Description

OpenVPN Provide secure access to your private business network on-premise. OpenVPN is free to install. Milesight routers can use as OpenVPN server, which make it possible for our customer don’t need to maintain an exclusive server.

This chapter will guide you how to configure the OpenVPN server on router.


Topology


Requirement

-Milesight UR series router (with a public IP address)

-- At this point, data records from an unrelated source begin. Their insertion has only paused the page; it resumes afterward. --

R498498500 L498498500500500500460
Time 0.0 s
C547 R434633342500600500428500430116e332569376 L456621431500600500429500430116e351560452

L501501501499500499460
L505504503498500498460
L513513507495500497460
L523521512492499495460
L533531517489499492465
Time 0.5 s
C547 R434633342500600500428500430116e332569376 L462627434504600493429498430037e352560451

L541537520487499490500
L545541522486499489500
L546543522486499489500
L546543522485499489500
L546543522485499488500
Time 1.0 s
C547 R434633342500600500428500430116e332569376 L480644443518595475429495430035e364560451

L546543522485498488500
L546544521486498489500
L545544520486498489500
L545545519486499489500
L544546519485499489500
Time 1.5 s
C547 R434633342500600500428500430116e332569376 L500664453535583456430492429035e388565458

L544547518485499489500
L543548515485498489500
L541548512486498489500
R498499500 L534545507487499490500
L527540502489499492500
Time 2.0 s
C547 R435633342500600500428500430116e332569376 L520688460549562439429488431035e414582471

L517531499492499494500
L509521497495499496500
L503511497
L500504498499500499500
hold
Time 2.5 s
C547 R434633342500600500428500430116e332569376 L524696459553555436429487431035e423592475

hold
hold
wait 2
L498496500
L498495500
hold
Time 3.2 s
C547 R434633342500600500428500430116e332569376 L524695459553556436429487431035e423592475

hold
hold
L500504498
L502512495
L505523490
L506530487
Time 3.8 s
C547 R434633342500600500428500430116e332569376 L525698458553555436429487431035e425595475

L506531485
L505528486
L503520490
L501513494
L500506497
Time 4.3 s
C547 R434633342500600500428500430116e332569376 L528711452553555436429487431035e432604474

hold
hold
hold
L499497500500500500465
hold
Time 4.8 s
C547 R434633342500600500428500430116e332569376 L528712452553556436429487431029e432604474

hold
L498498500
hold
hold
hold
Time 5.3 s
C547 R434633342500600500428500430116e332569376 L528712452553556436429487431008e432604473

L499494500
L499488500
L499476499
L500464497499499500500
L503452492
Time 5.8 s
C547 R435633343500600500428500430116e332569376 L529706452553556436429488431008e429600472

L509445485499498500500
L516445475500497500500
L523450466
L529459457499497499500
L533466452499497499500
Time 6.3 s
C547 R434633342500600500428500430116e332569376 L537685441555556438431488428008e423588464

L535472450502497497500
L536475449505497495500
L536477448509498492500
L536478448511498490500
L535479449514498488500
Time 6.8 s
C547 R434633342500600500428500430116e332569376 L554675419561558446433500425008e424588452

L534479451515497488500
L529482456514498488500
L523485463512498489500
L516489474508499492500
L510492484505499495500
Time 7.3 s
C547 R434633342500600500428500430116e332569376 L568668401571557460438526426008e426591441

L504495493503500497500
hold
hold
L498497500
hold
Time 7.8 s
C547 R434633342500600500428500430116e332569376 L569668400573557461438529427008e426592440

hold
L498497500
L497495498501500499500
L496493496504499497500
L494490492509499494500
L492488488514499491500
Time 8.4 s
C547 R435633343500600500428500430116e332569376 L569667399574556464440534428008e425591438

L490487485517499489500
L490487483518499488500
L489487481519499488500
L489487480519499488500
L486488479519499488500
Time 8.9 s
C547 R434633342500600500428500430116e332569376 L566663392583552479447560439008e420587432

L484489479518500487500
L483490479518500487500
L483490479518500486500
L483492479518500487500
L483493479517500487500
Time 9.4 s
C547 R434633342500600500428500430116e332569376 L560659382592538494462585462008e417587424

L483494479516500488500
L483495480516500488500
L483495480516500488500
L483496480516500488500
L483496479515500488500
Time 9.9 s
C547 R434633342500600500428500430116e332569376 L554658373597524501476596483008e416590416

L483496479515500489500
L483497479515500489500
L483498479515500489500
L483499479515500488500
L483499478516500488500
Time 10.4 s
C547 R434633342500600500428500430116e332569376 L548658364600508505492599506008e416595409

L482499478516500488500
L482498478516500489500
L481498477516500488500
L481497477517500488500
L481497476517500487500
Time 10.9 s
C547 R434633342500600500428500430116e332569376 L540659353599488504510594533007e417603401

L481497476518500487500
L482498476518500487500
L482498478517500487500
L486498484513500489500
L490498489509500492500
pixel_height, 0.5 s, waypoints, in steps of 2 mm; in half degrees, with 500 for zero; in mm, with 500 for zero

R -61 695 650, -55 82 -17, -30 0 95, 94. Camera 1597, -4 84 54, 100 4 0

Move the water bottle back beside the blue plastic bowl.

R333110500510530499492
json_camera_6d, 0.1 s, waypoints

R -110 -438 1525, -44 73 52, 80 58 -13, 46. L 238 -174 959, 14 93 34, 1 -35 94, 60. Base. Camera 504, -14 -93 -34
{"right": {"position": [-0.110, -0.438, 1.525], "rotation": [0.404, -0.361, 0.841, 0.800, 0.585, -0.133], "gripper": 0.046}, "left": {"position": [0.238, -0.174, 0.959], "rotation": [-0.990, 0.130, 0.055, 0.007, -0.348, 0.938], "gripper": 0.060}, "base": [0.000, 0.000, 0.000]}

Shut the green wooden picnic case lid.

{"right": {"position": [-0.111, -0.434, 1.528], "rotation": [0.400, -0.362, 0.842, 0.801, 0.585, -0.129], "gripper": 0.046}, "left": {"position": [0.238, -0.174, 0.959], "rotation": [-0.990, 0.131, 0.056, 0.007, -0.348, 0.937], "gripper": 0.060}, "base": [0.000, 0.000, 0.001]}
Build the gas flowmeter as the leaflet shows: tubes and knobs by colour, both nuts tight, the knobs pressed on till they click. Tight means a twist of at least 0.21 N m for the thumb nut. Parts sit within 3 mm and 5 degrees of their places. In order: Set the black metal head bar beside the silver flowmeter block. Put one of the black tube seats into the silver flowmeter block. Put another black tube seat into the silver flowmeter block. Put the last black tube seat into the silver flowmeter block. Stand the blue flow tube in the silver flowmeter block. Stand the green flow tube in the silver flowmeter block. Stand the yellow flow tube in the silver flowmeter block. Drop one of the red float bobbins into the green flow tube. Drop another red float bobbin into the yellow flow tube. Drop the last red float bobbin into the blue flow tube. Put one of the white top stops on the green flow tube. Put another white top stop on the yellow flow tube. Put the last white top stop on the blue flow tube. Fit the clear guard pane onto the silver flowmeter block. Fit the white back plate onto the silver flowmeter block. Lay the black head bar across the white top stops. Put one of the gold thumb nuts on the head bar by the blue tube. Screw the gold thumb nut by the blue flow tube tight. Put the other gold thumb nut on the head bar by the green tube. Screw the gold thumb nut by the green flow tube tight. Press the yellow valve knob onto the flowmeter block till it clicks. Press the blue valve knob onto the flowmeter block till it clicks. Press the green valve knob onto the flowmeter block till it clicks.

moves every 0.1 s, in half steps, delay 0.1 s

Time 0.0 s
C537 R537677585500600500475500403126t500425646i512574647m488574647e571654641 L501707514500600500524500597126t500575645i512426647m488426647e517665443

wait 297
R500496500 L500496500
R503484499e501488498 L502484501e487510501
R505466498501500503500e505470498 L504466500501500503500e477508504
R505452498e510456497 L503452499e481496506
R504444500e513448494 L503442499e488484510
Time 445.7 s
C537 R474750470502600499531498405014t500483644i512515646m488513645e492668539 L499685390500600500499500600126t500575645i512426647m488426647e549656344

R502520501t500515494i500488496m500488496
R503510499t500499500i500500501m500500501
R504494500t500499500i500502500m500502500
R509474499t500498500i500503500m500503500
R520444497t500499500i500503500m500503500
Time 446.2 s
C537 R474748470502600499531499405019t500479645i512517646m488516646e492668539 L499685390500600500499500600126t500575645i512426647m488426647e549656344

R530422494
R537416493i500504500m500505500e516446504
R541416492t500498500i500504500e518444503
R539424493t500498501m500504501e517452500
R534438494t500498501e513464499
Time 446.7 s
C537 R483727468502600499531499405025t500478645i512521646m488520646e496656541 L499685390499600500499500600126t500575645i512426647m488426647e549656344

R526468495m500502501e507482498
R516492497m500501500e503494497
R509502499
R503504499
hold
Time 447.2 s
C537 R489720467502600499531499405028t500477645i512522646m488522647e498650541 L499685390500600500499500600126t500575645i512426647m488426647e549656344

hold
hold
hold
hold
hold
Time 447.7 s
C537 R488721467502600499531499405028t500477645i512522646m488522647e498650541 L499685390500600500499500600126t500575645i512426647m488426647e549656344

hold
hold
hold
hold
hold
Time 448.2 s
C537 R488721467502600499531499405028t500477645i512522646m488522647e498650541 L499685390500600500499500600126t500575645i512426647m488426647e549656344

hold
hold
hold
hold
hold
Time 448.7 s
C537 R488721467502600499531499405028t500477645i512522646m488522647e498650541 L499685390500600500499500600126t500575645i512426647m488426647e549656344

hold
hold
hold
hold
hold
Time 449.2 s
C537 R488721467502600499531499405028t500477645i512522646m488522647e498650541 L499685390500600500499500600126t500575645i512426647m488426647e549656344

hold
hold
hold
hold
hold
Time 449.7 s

-OpenVPN Client software:OpenVPN Commnunity version


Configuration

Step1:Build up your OpenVPN certificate, please refer to the link as below:

https://openvpn.net/community-resources/setting-up-your-own-certificate-authority-ca/


Step2: After building all the certificates, all files are under “OpenVPN\easy-rsa\keys”

Copy the following file to "OpenVPN\config” path.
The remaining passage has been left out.